The set statement has three variants with the syntaxes
‘(reg = expression)’,
‘(reg assignment_operator expression)’, and
‘integer’. The assignment operator variation of the
set statement works the same way as the corresponding C expression
statement does. The assignment operators are +=
, -=
,
*=
, /=
, %=
, &=
, |=
, ^=
,
<<=
, and >>=
, and they have the same meanings as in C. A
"naked integer" integer is equivalent to a set statement of
the form (r0 = integer)
.
The read statement takes one or more registers as arguments. It reads one byte (a C char) from the input into each register in turn.

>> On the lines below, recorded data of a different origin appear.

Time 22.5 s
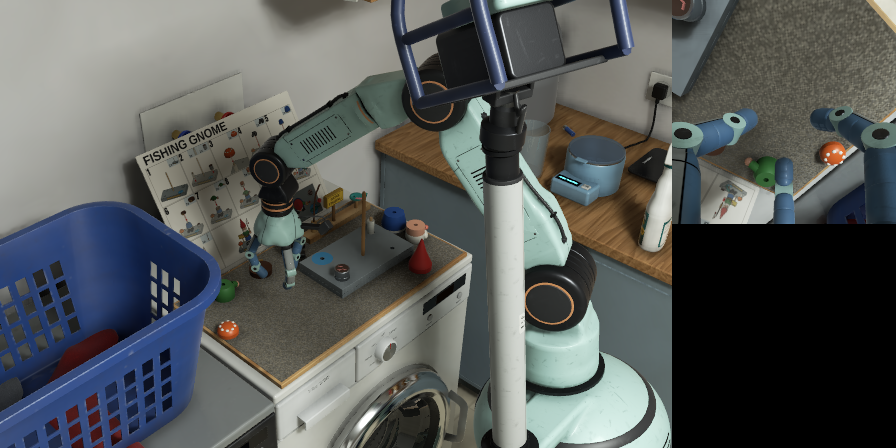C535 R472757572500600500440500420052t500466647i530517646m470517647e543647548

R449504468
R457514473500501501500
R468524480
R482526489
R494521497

The write takes several forms. In the form ‘(write reg ...)’ it takes one or more registers as arguments and writes each in turn to the output. The integer in a register (interpreted as an Emchar) is encoded to multibyte form (ie, Bufbytes) and written to the current output buffer. If it is less than 256, it is written as is. The forms ‘(write expression)’ and ‘(write integer)’ are treated analogously. The form ‘(write string)’ writes the constant string to the output. A "naked string" ‘string’ is equivalent to the statement ‘(write string)’. The form ‘(write reg array)’ writes the regth element of the array to the output.
The if statement takes an expression, a CCL block, and an optional second CCL block as arguments. If the expression evaluates to non-zero, the first CCL block is executed. Otherwise, if there is a second CCL block, it is executed.
The read-if variant of the if statement takes an
expression, a CCL block, and an optional second CCL
block as arguments. The expression must have the form
(reg operator operand)
(where operand is
a register or an integer). The read-if
statement first reads
from the input into the first register operand in the expression,
then conditionally executes a CCL block just as the if
statement
does.
The branch statement takes an expression and one or more CCL
blocks as arguments. The CCL blocks are treated as a zero-indexed
array, and the branch
statement uses the expression as the
index of the CCL block to execute. Null CCL blocks may be used as
no-ops, continuing execution with the statement following the
branch
statement in the containing CCL block. Out-of-range
values for the expression are also treated as no-ops.
The read-branch variant of the branch statement takes an
register, a CCL block, and an optional second CCL
block as arguments. The read-branch
statement first reads from
the input into the register, then conditionally executes a CCL
block just as the branch
statement does.
The loop statement creates a block with an implied jump from the
end of the block back to its head. The loop is exited on a break
statement, and continued without executing the tail by a repeat
statement.
The break statement, written ‘(break)’, terminates the current loop and continues with the next statement in the current block.
The repeat statement has three variants, repeat
,
write-repeat
, and write-read-repeat
. Each continues the
current loop from its head, possibly after performing I/O.
repeat
takes no arguments and does no I/O before jumping.
write-repeat
takes a single argument (a register, an
integer, or a string), writes it to the output, then jumps.
write-read-repeat
takes one or two arguments. The first must
be a register. The second may be an integer or an array; if absent, it
is implicitly set to the first (register) argument.
write-read-repeat
writes its second argument to the output, then
reads from the input into the register, and finally jumps. See the
write
and read
statements for the semantics of the I/O
operations for each type of argument.
The call statement, written ‘(call ccl-program-name)’, executes a CCL program as a subroutine. It does not return a value to the caller, but can modify the register status.
The end statement, written ‘(end)’, terminates the CCL program successfully, and returns to caller (which may be a CCL program). It does not alter the status of the registers.